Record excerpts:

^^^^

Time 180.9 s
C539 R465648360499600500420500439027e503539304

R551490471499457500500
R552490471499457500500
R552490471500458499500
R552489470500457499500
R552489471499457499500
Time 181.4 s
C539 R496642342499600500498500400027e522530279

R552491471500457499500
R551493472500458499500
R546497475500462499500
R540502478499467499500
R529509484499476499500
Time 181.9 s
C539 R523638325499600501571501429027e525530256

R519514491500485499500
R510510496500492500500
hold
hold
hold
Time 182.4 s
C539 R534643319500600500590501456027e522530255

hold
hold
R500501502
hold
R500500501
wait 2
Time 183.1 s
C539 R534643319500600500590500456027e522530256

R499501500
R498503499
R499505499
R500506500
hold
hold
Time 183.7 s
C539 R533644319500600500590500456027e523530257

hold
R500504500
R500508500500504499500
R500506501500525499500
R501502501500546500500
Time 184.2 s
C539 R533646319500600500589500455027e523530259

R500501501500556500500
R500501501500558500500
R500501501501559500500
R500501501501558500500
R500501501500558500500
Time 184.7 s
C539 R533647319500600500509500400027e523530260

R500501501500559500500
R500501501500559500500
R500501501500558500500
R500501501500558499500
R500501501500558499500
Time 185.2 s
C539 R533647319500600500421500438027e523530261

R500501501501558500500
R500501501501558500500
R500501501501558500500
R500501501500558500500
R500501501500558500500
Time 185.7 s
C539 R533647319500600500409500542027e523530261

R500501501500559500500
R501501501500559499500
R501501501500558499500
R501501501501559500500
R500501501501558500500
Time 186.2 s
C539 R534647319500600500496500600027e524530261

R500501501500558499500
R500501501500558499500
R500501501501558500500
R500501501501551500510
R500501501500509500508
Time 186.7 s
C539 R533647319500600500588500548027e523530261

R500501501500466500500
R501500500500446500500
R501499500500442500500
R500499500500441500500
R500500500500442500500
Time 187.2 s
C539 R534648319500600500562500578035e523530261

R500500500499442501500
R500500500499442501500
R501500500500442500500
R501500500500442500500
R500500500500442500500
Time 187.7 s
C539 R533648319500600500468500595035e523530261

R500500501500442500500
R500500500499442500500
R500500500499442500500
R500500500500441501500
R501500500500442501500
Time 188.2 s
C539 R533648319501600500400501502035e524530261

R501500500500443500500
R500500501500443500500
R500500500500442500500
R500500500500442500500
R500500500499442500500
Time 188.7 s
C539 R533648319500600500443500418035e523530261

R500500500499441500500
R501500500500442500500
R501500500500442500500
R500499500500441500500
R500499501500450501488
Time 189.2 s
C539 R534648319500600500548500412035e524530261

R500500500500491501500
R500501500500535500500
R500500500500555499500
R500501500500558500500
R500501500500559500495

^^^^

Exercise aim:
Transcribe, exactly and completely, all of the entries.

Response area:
Time 180.9 s
C539 R465648360499600500420500439027e503539304

R551490471499457500500
R552490471499457500500
R552490471500458499500
R552489470500457499500
R552489471499457499500
Time 181.4 s
C539 R496642342499600500498500400027e522530279

R552491471500457499500
R551493472500458499500
R546497475500462499500
R540502478499467499500
R529509484499476499500
Time 181.9 s
C539 R523638325499600501571501429027e525530256

R519514491500485499500
R510510496500492500500
hold
hold
hold
Time 182.4 s
C539 R534643319500600500590501456027e522530255

hold
hold
R500501502
hold
R500500501
wait 2
Time 183.1 s
C539 R534643319500600500590500456027e522530256

R499501500
R498503499
R499505499
R500506500
hold
hold
Time 183.7 s
C539 R533644319500600500590500456027e523530257

hold
R500504500
R500508500500504499500
R500506501500525499500
R501502501500546500500
Time 184.2 s
C539 R533646319500600500589500455027e523530259

R500501501500556500500
R500501501500558500500
R500501501501559500500
R500501501501558500500
R500501501500558500500
Time 184.7 s
C539 R533647319500600500509500400027e523530260

R500501501500559500500
R500501501500559500500
R500501501500558500500
R500501501500558499500
R500501501500558499500
Time 185.2 s
C539 R533647319500600500421500438027e523530261

R500501501501558500500
R500501501501558500500
R500501501501558500500
R500501501500558500500
R500501501500558500500
Time 185.7 s
C539 R533647319500600500409500542027e523530261

R500501501500559500500
R501501501500559499500
R501501501500558499500
R501501501501559500500
R500501501501558500500
Time 186.2 s
C539 R534647319500600500496500600027e524530261

R500501501500558499500
R500501501500558499500
R500501501501558500500
R500501501501551500510
R500501501500509500508
Time 186.7 s
C539 R533647319500600500588500548027e523530261

R500501501500466500500
R501500500500446500500
R501499500500442500500
R500499500500441500500
R500500500500442500500
Time 187.2 s
C539 R534648319500600500562500578035e523530261

R500500500499442501500
R500500500499442501500
R501500500500442500500
R501500500500442500500
R500500500500442500500
Time 187.7 s
C539 R533648319500600500468500595035e523530261

R500500501500442500500
R500500500499442500500
R500500500499442500500
R500500500500441501500
R501500500500442501500
Time 188.2 s
C539 R533648319501600500400501502035e524530261

R501500500500443500500
R500500501500443500500
R500500500500442500500
R500500500500442500500
R500500500499442500500
Time 188.7 s
C539 R533648319500600500443500418035e523530261

R500500500499441500500
R501500500500442500500
R501500500500442500500
R500499500500441500500
R500499501500450501488
Time 189.2 s
C539 R534648319500600500548500412035e524530261

R500500500500491501500
R500501500500535500500
R500500500500555499500
R500501500500558500500
R500501500500559500495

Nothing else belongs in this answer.